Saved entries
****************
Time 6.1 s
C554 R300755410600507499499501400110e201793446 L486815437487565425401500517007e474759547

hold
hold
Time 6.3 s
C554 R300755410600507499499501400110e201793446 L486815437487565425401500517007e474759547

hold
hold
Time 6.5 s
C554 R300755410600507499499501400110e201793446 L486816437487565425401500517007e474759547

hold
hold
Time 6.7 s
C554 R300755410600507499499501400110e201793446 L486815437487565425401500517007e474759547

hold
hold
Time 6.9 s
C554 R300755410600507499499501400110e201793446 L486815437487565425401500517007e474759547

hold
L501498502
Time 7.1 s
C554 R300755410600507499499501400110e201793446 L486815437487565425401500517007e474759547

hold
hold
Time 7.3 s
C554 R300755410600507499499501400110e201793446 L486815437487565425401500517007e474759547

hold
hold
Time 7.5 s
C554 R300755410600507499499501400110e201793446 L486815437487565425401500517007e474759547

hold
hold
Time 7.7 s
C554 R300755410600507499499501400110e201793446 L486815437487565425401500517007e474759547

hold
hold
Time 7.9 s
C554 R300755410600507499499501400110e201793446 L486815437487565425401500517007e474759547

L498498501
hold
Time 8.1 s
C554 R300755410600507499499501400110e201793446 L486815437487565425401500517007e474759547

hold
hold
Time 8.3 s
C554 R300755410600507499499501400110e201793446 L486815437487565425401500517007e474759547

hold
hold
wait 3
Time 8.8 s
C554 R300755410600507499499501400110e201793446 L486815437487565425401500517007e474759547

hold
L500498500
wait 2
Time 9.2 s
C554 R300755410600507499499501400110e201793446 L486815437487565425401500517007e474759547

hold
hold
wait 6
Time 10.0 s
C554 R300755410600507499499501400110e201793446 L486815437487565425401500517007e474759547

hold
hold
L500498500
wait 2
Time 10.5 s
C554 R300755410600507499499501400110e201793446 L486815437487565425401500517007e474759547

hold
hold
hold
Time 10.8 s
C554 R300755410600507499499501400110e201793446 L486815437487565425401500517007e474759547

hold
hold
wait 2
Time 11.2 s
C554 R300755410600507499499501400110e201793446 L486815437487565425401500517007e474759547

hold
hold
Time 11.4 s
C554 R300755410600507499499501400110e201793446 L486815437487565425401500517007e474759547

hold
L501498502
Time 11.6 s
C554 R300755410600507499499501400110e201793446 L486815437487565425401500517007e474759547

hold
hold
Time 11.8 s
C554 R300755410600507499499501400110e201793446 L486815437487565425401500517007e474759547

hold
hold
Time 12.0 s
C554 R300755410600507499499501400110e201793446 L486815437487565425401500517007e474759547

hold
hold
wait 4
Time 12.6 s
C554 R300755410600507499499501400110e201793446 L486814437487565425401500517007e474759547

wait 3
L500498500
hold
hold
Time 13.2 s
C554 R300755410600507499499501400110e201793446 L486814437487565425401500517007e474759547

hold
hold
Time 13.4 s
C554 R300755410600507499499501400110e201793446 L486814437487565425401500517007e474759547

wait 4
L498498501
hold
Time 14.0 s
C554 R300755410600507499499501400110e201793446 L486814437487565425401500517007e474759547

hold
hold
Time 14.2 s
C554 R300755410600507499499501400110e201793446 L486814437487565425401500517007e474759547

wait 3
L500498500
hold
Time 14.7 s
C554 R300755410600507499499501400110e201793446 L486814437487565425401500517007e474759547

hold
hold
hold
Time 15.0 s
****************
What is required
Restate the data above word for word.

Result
Time 6.1 s
C554 R300755410600507499499501400110e201793446 L486815437487565425401500517007e474759547

hold
hold
Time 6.3 s
C554 R300755410600507499499501400110e201793446 L486815437487565425401500517007e474759547

hold
hold
Time 6.5 s
C554 R300755410600507499499501400110e201793446 L486816437487565425401500517007e474759547

hold
hold
Time 6.7 s
C554 R300755410600507499499501400110e201793446 L486815437487565425401500517007e474759547

hold
hold
Time 6.9 s
C554 R300755410600507499499501400110e201793446 L486815437487565425401500517007e474759547

hold
L501498502
Time 7.1 s
C554 R300755410600507499499501400110e201793446 L486815437487565425401500517007e474759547

hold
hold
Time 7.3 s
C554 R300755410600507499499501400110e201793446 L486815437487565425401500517007e474759547

hold
hold
Time 7.5 s
C554 R300755410600507499499501400110e201793446 L486815437487565425401500517007e474759547

hold
hold
Time 7.7 s
C554 R300755410600507499499501400110e201793446 L486815437487565425401500517007e474759547

hold
hold
Time 7.9 s
C554 R300755410600507499499501400110e201793446 L486815437487565425401500517007e474759547

L498498501
hold
Time 8.1 s
C554 R300755410600507499499501400110e201793446 L486815437487565425401500517007e474759547

hold
hold
Time 8.3 s
C554 R300755410600507499499501400110e201793446 L486815437487565425401500517007e474759547

hold
hold
wait 3
Time 8.8 s
C554 R300755410600507499499501400110e201793446 L486815437487565425401500517007e474759547

hold
L500498500
wait 2
Time 9.2 s
C554 R300755410600507499499501400110e201793446 L486815437487565425401500517007e474759547

hold
hold
wait 6
Time 10.0 s
C554 R300755410600507499499501400110e201793446 L486815437487565425401500517007e474759547

hold
hold
L500498500
wait 2
Time 10.5 s
C554 R300755410600507499499501400110e201793446 L486815437487565425401500517007e474759547

hold
hold
hold
Time 10.8 s
C554 R300755410600507499499501400110e201793446 L486815437487565425401500517007e474759547

hold
hold
wait 2
Time 11.2 s
C554 R300755410600507499499501400110e201793446 L486815437487565425401500517007e474759547

hold
hold
Time 11.4 s
C554 R300755410600507499499501400110e201793446 L486815437487565425401500517007e474759547

hold
L501498502
Time 11.6 s
C554 R300755410600507499499501400110e201793446 L486815437487565425401500517007e474759547

hold
hold
Time 11.8 s
C554 R300755410600507499499501400110e201793446 L486815437487565425401500517007e474759547

hold
hold
Time 12.0 s
C554 R300755410600507499499501400110e201793446 L486815437487565425401500517007e474759547

hold
hold
wait 4
Time 12.6 s
C554 R300755410600507499499501400110e201793446 L486814437487565425401500517007e474759547

wait 3
L500498500
hold
hold
Time 13.2 s
C554 R300755410600507499499501400110e201793446 L486814437487565425401500517007e474759547

hold
hold
Time 13.4 s
C554 R300755410600507499499501400110e201793446 L486814437487565425401500517007e474759547

wait 4
L498498501
hold
Time 14.0 s
C554 R300755410600507499499501400110e201793446 L486814437487565425401500517007e474759547

hold
hold
Time 14.2 s
C554 R300755410600507499499501400110e201793446 L486814437487565425401500517007e474759547

wait 3
L500498500
hold
Time 14.7 s
C554 R300755410600507499499501400110e201793446 L486814437487565425401500517007e474759547

hold
hold
hold
Time 15.0 s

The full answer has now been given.